Sara Eriksson

Personal information
- Full name: Sara Anne Eriksson
- Nationality: Sweden
- Born: 23 January 1974 (age 52) Luleå, Sweden
- Height: 1.64 m (5 ft 4+1⁄2 in)
- Weight: 61 kg (134 lb)

Sport
- Style: Freestyle
- Club: Örgryte IS
- Coach: Pierre Dikanda

Medal record
Women's freestyle wrestling
Representing Sweden
World Championships
| Gold medal – first place | 1995 Atlanta | 57 kg |
| Gold medal – first place | 1996 Sofia | 57 kg |
| Silver medal – second place | 2002 Chalcis | 63 kg |
| Bronze medal – third place | 1994 Sofia | 57 kg |
| Bronze medal – third place | 1997 Clermont-Ferrand | 56 kg |
| Bronze medal – third place | 1998 Poznań | 56 kg |
European Championships
| Gold medal – first place | 1996 Oslo | 57 kg |
| Gold medal – first place | 2000 Budapest | 57 kg |
| Gold medal – first place | 2002 Seinäjoki | 59 kg |
| Silver medal – second place | 1998 Bratislava | 56 kg |
| Silver medal – second place | 1999 Götzis | 56 kg |
| Bronze medal – third place | 1997 Warsaw | 57 kg |
| Bronze medal – third place | 2003 Riga | 63 kg |
| Bronze medal – third place | 2004 Haparanda | 63 kg |

= Sara Eriksson (wrestler) =

Swedish freestyle wrestler (born 1974)

Sara Anne Eriksson (born 23 January 1974 in Luleå) is a retired amateur Swedish freestyle wrestler, who competed in the women's middleweight category. Considered one of the world's top female wrestlers of her decade, Eriksson has yielded a remarkable tally of fourteen career medals, including two golds at the World Championships (1995 and 1996) and three more at the European Championships (1996, 2000, and 2002). She also had an opportunity to compete for Sweden at the 2004 Summer Olympics, finishing tenth in the 63-kg division.
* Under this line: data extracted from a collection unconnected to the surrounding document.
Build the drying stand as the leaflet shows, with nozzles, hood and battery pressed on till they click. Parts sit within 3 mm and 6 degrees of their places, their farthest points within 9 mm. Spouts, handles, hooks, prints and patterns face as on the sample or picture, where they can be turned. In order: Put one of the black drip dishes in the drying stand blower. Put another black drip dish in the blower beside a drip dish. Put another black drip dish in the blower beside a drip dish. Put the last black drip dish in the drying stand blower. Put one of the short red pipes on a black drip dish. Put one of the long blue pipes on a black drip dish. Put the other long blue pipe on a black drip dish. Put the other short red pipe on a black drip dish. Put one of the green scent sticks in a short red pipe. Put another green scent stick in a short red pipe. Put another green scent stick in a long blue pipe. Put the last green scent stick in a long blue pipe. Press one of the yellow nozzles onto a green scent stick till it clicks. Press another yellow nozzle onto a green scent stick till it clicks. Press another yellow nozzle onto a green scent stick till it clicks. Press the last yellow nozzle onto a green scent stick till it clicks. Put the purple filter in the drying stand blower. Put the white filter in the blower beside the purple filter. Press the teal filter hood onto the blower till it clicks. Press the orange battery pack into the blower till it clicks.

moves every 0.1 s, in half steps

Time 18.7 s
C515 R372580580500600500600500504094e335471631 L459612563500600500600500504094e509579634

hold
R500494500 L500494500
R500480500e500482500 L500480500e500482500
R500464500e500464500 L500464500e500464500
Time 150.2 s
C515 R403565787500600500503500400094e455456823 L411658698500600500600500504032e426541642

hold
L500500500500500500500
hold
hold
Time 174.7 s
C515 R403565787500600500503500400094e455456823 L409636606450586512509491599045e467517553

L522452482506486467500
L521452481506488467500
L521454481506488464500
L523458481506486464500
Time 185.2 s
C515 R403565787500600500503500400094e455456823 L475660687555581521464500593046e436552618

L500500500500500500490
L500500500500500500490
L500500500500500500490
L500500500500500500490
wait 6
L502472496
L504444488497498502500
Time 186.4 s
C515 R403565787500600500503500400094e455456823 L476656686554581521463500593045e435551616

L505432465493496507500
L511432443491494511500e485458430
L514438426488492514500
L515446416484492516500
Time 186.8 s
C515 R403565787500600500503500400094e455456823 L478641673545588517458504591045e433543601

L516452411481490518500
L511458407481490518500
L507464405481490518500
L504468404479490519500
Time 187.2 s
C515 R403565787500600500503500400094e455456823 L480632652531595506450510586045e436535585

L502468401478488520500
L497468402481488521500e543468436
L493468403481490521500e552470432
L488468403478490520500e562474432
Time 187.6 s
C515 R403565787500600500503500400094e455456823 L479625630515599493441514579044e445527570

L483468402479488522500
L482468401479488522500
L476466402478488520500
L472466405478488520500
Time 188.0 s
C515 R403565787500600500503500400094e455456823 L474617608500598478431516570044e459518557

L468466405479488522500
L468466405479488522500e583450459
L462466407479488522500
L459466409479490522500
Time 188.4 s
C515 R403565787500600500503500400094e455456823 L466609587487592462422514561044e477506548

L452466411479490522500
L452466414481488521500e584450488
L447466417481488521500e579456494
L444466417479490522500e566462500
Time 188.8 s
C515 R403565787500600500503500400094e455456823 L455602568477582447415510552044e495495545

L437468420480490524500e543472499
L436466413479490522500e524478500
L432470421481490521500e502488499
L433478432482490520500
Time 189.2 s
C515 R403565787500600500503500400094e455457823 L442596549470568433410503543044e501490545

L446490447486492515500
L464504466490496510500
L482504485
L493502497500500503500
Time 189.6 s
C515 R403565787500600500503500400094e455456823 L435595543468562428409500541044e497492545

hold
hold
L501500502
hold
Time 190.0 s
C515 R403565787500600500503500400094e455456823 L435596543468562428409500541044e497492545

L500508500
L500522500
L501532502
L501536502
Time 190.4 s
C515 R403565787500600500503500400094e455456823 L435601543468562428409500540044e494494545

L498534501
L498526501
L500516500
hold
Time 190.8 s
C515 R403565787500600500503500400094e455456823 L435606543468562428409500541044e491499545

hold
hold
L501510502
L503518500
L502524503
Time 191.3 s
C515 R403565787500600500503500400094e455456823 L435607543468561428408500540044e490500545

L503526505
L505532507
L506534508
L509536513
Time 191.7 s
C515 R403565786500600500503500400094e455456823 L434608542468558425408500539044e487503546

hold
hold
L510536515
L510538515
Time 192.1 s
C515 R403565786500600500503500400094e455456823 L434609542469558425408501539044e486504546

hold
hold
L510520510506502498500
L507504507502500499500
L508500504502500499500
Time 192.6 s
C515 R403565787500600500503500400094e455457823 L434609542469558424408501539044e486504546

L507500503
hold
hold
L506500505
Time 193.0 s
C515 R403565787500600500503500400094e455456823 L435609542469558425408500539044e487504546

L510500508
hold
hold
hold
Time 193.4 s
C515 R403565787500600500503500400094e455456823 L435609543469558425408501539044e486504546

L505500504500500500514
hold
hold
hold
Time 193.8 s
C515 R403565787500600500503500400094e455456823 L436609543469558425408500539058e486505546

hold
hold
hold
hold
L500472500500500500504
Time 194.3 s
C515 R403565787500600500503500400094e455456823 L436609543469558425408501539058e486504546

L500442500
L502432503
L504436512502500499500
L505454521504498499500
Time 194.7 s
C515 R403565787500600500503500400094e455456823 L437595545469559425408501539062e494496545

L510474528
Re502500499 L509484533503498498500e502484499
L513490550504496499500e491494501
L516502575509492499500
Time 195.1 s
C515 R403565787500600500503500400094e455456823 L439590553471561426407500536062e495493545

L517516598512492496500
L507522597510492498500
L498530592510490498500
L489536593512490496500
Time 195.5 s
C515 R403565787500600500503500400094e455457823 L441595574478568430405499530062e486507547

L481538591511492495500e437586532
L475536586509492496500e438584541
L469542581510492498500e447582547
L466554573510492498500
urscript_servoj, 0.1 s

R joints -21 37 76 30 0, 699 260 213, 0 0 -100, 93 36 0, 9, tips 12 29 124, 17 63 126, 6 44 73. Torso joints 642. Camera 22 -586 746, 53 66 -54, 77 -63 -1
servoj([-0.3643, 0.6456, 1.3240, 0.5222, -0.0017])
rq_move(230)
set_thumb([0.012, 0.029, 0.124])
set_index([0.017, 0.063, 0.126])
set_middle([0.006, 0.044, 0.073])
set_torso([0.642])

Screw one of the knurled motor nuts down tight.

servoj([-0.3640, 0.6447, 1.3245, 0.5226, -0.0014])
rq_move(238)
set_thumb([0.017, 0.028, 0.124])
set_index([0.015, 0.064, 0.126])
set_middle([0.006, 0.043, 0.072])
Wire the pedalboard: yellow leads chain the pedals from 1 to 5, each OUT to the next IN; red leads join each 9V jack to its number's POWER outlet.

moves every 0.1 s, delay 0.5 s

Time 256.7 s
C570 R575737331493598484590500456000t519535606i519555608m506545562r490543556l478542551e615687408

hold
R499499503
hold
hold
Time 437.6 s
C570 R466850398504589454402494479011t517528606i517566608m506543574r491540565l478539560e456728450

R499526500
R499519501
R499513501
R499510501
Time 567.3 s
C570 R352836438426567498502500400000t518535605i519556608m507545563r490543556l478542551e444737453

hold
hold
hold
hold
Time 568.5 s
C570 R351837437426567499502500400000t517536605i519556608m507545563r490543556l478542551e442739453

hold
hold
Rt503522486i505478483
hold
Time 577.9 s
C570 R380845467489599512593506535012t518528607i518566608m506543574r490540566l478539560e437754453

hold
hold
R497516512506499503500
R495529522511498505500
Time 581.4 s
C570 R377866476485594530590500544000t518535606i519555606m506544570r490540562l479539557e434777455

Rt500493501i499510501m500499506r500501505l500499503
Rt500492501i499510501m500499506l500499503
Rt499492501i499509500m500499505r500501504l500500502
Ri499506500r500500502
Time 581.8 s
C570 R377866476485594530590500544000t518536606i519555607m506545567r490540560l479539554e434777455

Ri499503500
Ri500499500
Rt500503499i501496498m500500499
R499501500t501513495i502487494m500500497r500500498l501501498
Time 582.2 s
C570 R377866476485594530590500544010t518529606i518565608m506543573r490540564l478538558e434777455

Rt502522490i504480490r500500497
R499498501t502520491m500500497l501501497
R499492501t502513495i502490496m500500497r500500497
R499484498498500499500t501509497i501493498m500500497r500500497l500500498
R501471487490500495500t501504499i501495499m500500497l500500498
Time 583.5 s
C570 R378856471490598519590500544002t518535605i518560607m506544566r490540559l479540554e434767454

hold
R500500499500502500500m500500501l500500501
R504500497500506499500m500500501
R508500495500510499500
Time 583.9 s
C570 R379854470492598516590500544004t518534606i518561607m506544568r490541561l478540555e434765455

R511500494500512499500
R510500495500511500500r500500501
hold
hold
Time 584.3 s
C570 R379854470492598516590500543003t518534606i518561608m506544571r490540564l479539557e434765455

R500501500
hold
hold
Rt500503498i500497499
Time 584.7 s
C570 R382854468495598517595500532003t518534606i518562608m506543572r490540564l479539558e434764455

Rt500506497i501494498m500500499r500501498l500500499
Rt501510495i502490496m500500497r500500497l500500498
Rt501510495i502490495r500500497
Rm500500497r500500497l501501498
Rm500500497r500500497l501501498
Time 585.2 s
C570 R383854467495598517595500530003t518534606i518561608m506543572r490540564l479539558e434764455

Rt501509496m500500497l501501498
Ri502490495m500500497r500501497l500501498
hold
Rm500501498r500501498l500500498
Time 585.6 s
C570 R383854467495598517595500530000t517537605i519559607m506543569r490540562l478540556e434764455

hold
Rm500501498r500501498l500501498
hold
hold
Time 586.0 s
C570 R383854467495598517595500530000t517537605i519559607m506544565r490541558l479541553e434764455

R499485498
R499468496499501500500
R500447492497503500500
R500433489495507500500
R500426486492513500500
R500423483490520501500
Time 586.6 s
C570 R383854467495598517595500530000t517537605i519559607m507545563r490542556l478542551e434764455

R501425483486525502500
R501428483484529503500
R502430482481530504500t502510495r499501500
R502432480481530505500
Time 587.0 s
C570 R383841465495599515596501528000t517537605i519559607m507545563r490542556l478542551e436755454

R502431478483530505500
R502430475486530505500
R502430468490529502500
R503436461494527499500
Before her sporting career ended shortly after the Games, Eriksson trained as a member of the wrestling team for Örgryte Sporting Club (Örgryte Idrottsällskap) in Gothenburg, under her personal coach and husband Pierre Dikanda.

Eriksson emerged herself into a sporting fame at the 1995 World Wrestling Championships in Atlanta, Georgia, United States, where she captured the gold medal over neighboring Norway's Lene Aanes in the 57-kg division. By the following year, she campaigned her title defense in the same tournament in Sofia, Bulgaria, and then boasted for another gold at the European Championships in Oslo, Norway. Before her major Olympic debut, Eriksson held a stunning combined record of thirteen medals; three of which came from the World Championships, and the rest from the European Championships, including two more golds to her career hardware. At the 2002 World Wrestling Championships in Chalcis, Greece, Eriksson overcame her six-year struggle to reach the final match in the 63-kg division, but settled only for the silver medal after being pinned by Japan's Kaori Icho.

When women's wrestling made its debut at the 2004 Summer Olympics in Athens, Eriksson qualified for the Swedish squad, as a 30-year-old veteran, in the 63 kg class. Earlier in the process, she earned an Olympic spot by taking second at the Olympic Qualification Tournament in Tunis, Tunisia after missing out a coveted place from the World Championships. Eriksson lost her opening match 3–0 to Germany's Stéphanie Groß, and followed it with a 3–5 thrashing from Greece's Stavroula Zygouri in front of the home crowd, leaving her on the bottom of the pool and placing tenth in the final standings.